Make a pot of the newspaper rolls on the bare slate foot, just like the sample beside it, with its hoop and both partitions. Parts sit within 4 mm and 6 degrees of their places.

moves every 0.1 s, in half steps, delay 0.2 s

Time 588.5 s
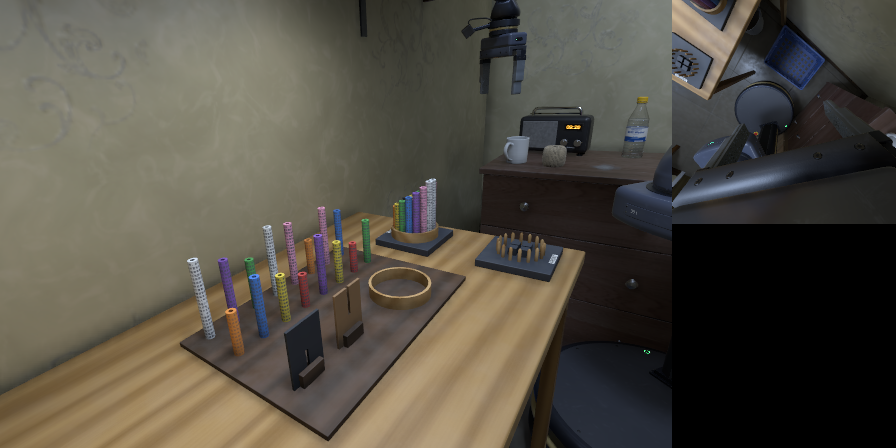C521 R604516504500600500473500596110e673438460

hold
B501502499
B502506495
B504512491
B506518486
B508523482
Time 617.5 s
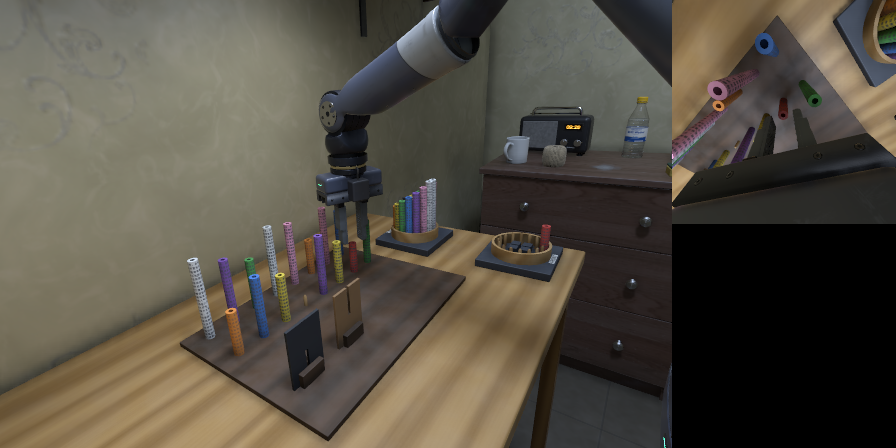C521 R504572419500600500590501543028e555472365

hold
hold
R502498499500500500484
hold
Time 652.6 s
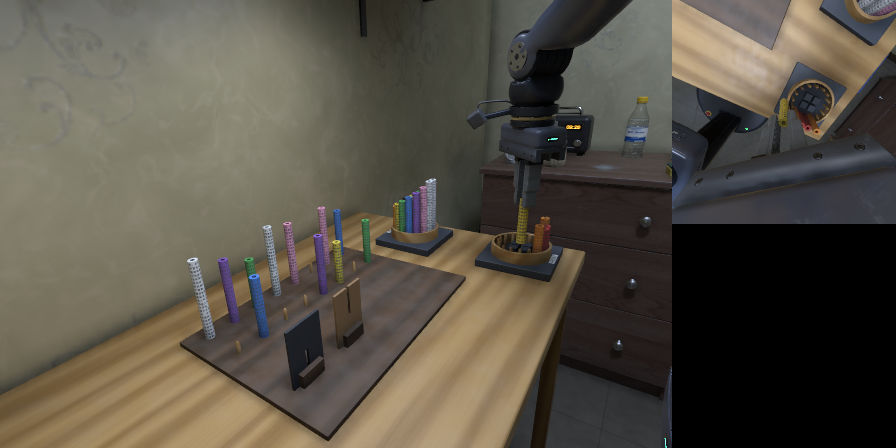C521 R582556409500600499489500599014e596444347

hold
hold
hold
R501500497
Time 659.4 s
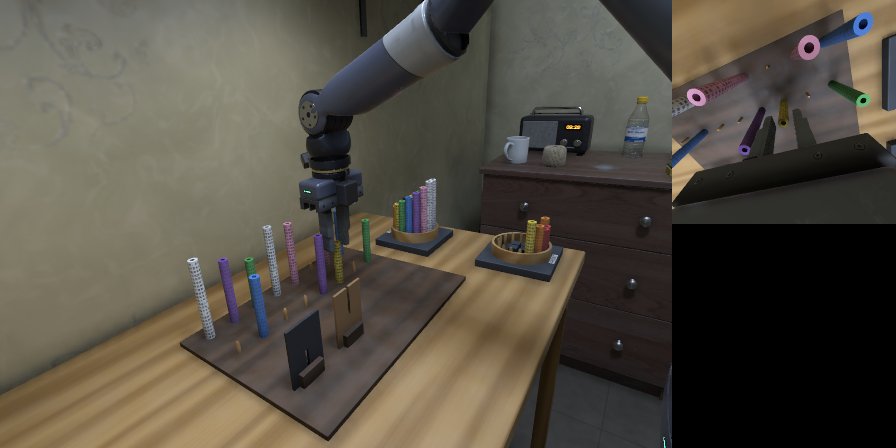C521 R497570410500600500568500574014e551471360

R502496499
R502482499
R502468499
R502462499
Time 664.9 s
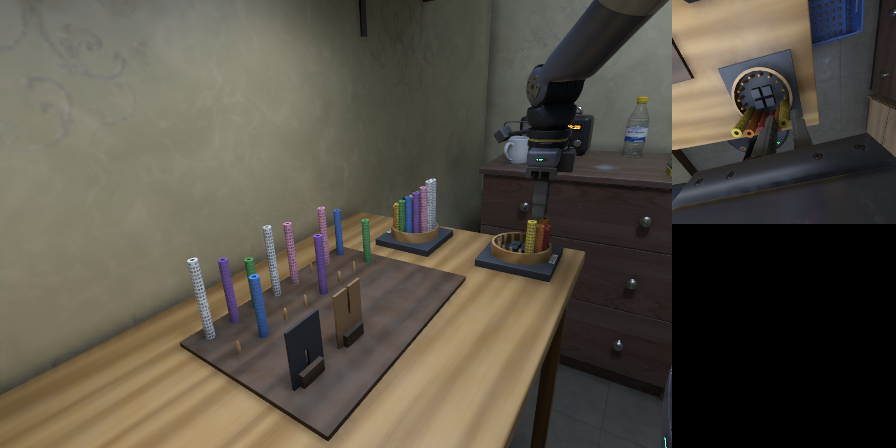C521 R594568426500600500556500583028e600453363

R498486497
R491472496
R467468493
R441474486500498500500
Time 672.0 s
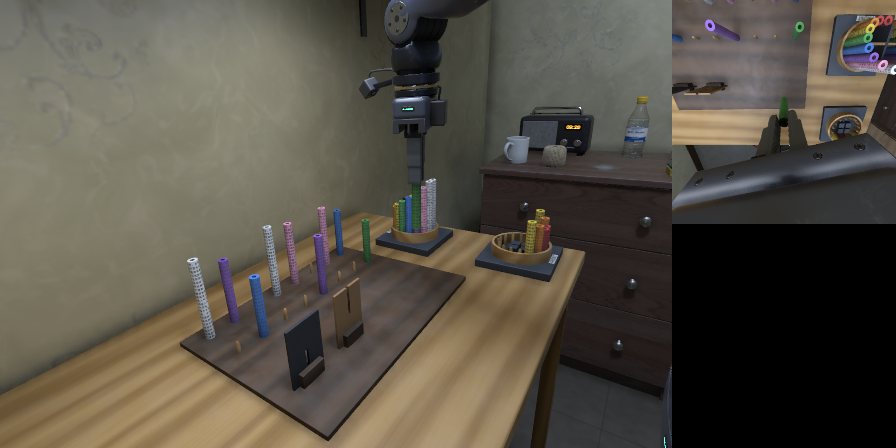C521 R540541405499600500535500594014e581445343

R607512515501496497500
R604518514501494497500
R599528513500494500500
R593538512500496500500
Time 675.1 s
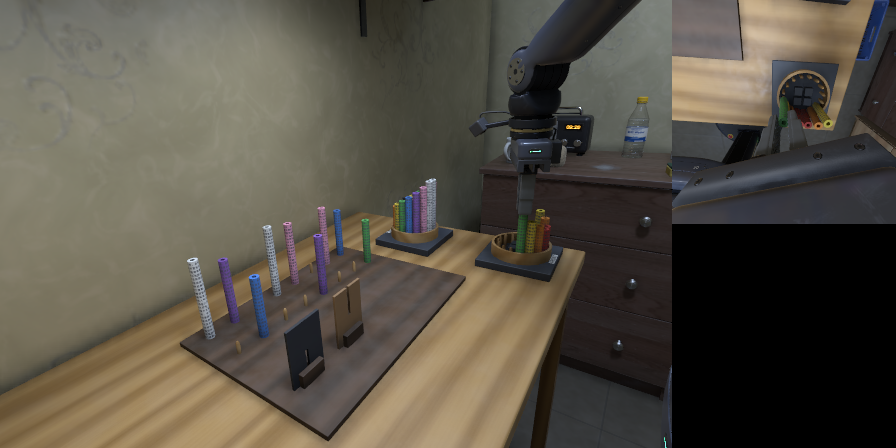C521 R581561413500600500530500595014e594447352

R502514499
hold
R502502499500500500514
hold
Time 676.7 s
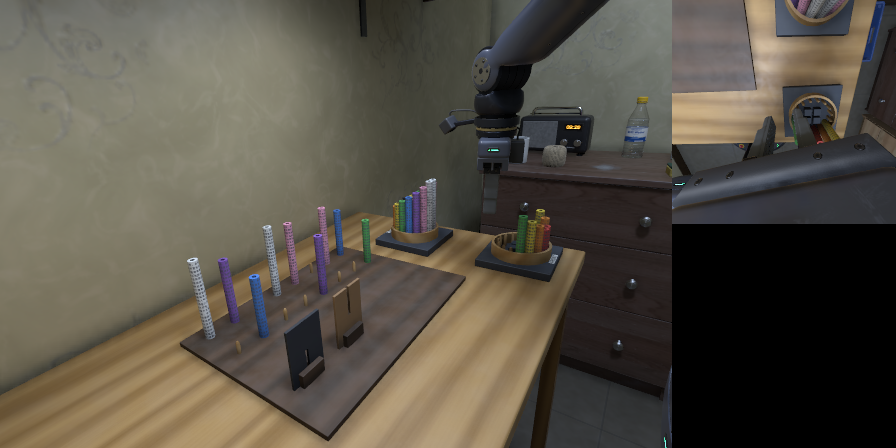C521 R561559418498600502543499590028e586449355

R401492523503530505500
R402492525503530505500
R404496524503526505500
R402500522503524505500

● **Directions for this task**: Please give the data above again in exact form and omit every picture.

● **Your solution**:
Make a pot of the newspaper rolls on the bare slate foot, just like the sample beside it, with its hoop and both partitions. Parts sit within 4 mm and 6 degrees of their places.

moves every 0.1 s, in half steps, delay 0.2 s

Time 588.5 s
C521 R604516504500600500473500596110e673438460

hold
B501502499
B502506495
B504512491
B506518486
B508523482
Time 617.5 s
C521 R504572419500600500590501543028e555472365

hold
hold
R502498499500500500484
hold
Time 652.6 s
C521 R582556409500600499489500599014e596444347

hold
hold
hold
R501500497
Time 659.4 s
C521 R497570410500600500568500574014e551471360

R502496499
R502482499
R502468499
R502462499
Time 664.9 s
C521 R594568426500600500556500583028e600453363

R498486497
R491472496
R467468493
R441474486500498500500
Time 672.0 s
C521 R540541405499600500535500594014e581445343

R607512515501496497500
R604518514501494497500
R599528513500494500500
R593538512500496500500
Time 675.1 s
C521 R581561413500600500530500595014e594447352

R502514499
hold
R502502499500500500514
hold
Time 676.7 s
C521 R561559418498600502543499590028e586449355

R401492523503530505500
R402492525503530505500
R404496524503526505500
R402500522503524505500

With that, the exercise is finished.